Since its initial release in 2005, Aid4Mail has offered email deduplication based on the algorithm that, almost twenty years later, would be adopted by the EDRM. Starting with the February 2024 release of Aid4Mail 5.1.6, it now offers extensive support for the EDRM MIH and DupeID specification, not only for deduplication but also in metadata extraction, search and filtering, file naming, and review document content.

Email Deduplication Based on EDRM MIH Values

Identifying duplicate emails within a single dataset greatly reduces the need for manual review. Deduplication across datasets can improve efficiency exponentially. This has been possible with Aid4Mail since version 1.0. However, now with the EDRM Duplicate Identification standard and many more vendors supporting it, the future is bright for forensic examiners and eDiscovery professionals who want to produce faster and better results.

For incoming emails with a Message-ID value, Aid4Mail’s deduplication method is identical to the EDRM Duplicate Identification specification. For emails lacking a Message-ID value, typically drafts and outgoing messages, the EDRM MIH will result in a null value.
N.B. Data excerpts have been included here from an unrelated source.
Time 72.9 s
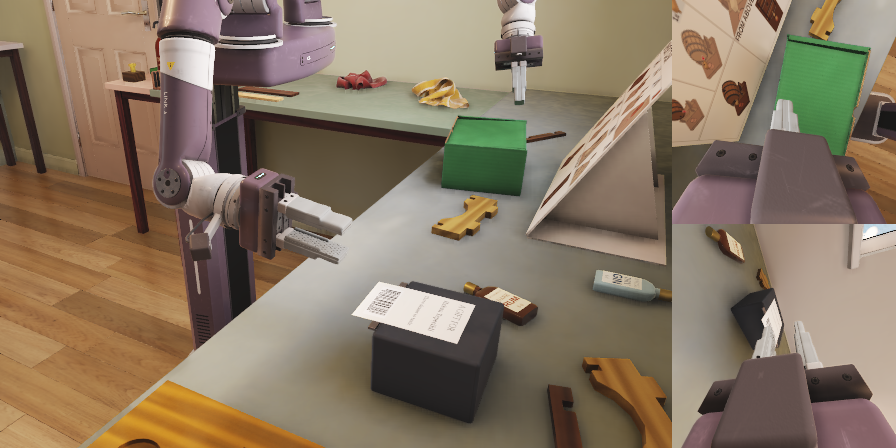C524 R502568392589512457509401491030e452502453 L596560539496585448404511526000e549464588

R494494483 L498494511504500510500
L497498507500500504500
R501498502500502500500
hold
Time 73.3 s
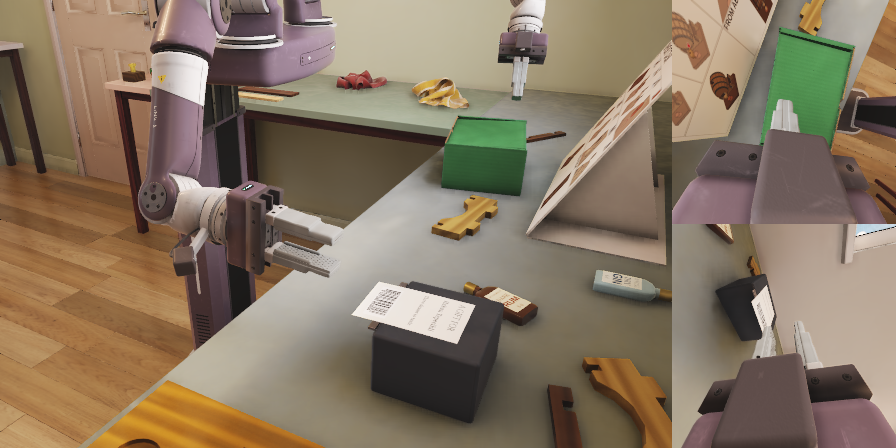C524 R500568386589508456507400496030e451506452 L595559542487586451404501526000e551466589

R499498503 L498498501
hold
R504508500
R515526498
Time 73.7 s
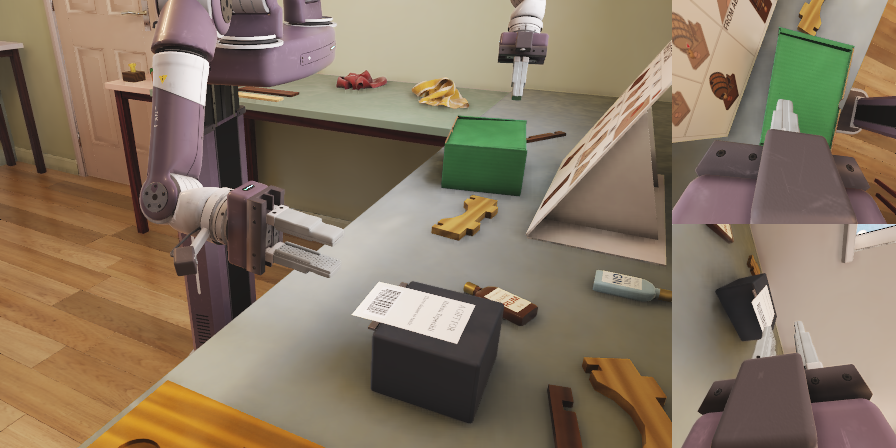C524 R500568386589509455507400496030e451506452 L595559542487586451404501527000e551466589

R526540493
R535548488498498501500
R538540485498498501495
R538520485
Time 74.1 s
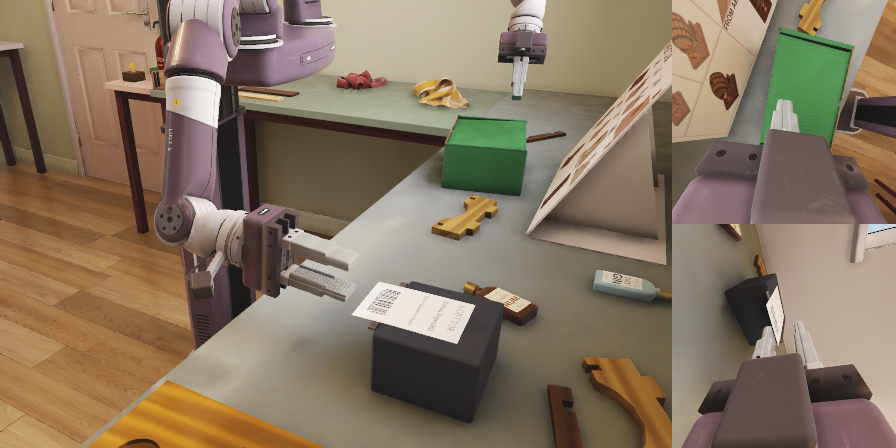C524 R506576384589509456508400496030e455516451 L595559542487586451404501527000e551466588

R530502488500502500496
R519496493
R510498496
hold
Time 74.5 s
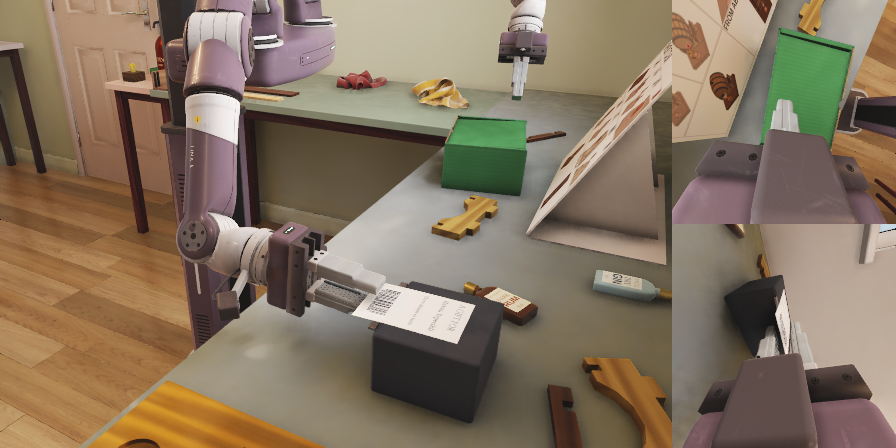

To enable deduplication, a different approach is required so Aid4Mail generates an MD5 hash from other metadata values in the email header. When possible, Aid4Mail uses a concatenation of the sender, date, and subject as the MD5 hash source: MD5(sender + date + subject). If any of those values are missing, Aid4Mail uses the entire header: MD5(email header).

To obtain the email sender, date, and subject, Aid4Mail can draw from multiple email header fields which it checks in a specific order:

  • The sender is taken from the From field if available, otherwise from the Sender field, otherwise from the Reply-To
  • The date is taken from the Date field if available, otherwise from the most recent (topmost) Received
  • The subject is taken from the Subject

The result is fast and reliable deduplication that, for incoming emails with a Message-ID, also works cross-platform across disparate vendors that support the EDRM MIH.

Extracting EDRM MIH Values as Metadata

With Aid4Mail, you can extract almost any metadata field from emails. Save them to CSV or XML formats for easy comparison and deduplication across platforms. You can also extract a variety of email hashes, including the EDRM MIH. This is done by selecting the EDRM.MIH token in Aid4Mail’s Column Configuration Editor.

Search and Filtering on EDRM MIH Values

Aid4Mail Investigator and Aid4Mail Enterprise include very sophisticated search and filtering capabilities. They allow you to search not only email content and metadata but also attachments and embedded files. You can create complex search queries using:

  • Fielded searches
  • Boolean constructs
  • Comparison operators
  • Proximity searches (including some unique ones!)
  • Wildcards and Regular Expressions
  • Multilingual stemming and tokenization
  • And more…

The MIH operator, one of Aid4Mail’s fielded search operators, enables you to find specific EDRM MIH values. This is potentially very powerful. For example, use a list of EDRM MIH values from another vendor’s dataset as a search list in Aid4Mail. This would allow you to reject any matches (deduplication), accept them, or apply further conditions to processing.

In addition, because Aid4Mail Investigator and Enterprise support multiple, concurrent instances of the processing engine, you could deduplicate a whole project against datasets from several vendors all at once!

Note that access to the MIH search operator requires the Investigator or Enterprise edition of Aid4Mail. The Converter edition only supports basic filtering.

File Naming Using EDRM MIH Values

When converting emails to .eml and .msg formats, Aid4Mail can create file names based on EDRM MIH values. This ensures file names are consistent and limited in length. It also enables files to be identified, grouped, sorted, or even deduplicated, based on their MIH value, using operating system tools like File Explorer in Windows or Finder in macOS.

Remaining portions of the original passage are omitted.